Guidelines published by the American College of Cardiology/American Heart Association (ACC/AHA) regarding selection of appropriate pacing systems recommend single chamber atrial pacemakers as a viable method of pacing for patients with sick sinus syndrome (SSS) and normal atrioventricular (AV) conduction. However, despite these recommendations, atrial-pacing atrial-sensing inhibited-response rate-adaptive (AAIR) pacing is relatively rarely used by clinicians.[

Numerous studies have reported upon the merits of AAIR pacing in patients with SSS. However, daily clinical practice has seen a decrease in the use of AAIR pacing and a shift toward dual-pacing dual-sensing dual-response rate-adaptive (DDDR) pacing; in the United States, DDDR pacing increased from 62% to 82% between 1993 and 2009, whereas AAIR pacing remained stable at 1% during the same time period, mainly due to fears of the development of type II or III AV block.[ The DANPACE study, for instance, followed 1415 patients randomized to either DDDR or AAIR pacing based on a diagnosis of SSS with no evidence for overt or latent AV block. Based on the results of the study, the authors suggested implanting DDDR pacemakers in patients with SSS even in the absence of AV block. However, only 9.3% of the patients who received an AAIR pacemaker required implantation of a ventricular lead over a mean follow-up of 5.4 years.[ This recommendation was based on the fact that though there was no statistically significant difference in death between the 2 groups, the AAIR group was associated with a higher incidence of atrial fibrillation (28.4% vs 23.0%) and a 2-fold increased risk of pacemaker reoperation during follow-up (22.1% vs 11.9%).
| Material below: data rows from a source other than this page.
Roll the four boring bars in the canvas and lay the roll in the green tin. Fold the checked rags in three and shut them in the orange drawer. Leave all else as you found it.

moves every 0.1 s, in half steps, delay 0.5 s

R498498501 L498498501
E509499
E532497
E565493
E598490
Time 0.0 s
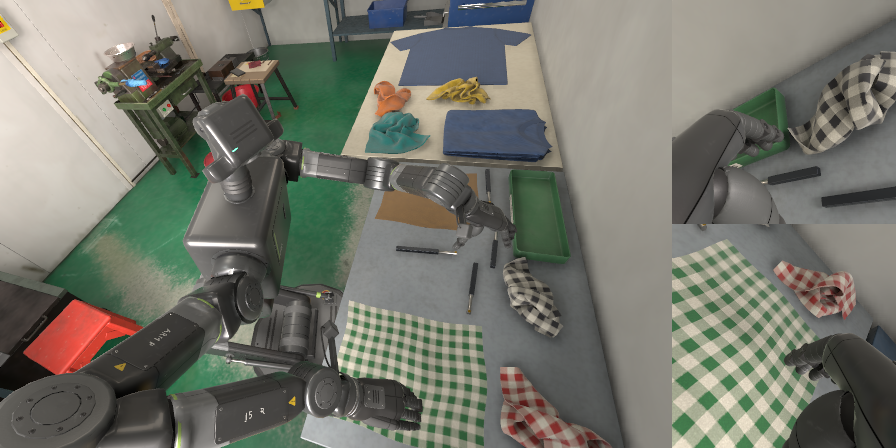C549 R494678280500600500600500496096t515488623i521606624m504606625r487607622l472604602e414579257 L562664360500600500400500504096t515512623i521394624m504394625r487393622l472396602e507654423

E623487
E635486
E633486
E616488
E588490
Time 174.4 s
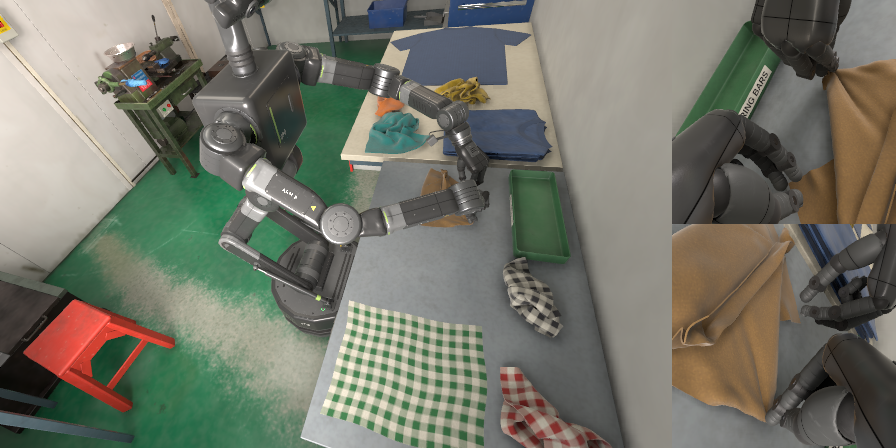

The decision to implant AAIR versus DDDR for SSS is further affected by the lack of reliable markers for the risk of developing AV block, making the selection of an optimal pacing mode a difficult question for clinicians.[

The aim of the present study was to establish the safety and efficacy of AAIR pacing. The primary outcome was need for ventricular lead reoperation. Secondary outcomes included incidence of AV block, incidence of atrial fibrillation, time to ventricular lead upgrade, and incidence of sudden cardiac death due to AV block.

Materials and methods

Patient selection and follow-up

All patients who underwent pacemaker implantation at the Grey Nuns Hospital in Edmonton, Alberta, Canada during the period of 1990 to 2012 were considered for AAIR pacing. The criteria for inclusion were patients older than 18 years, symptomatic sick sinus syndrome, lack of AV block at time of implantation, Wenckebach rates >120 bpm. Of these, only patients with sick sinus syndrome were included in the study as defined by the ACC/AHA guidelines for antibradycardia pacing.[ Patients having an indication for an implantable cardioverter defibrillator and/or cardiac resynchronization were excluded.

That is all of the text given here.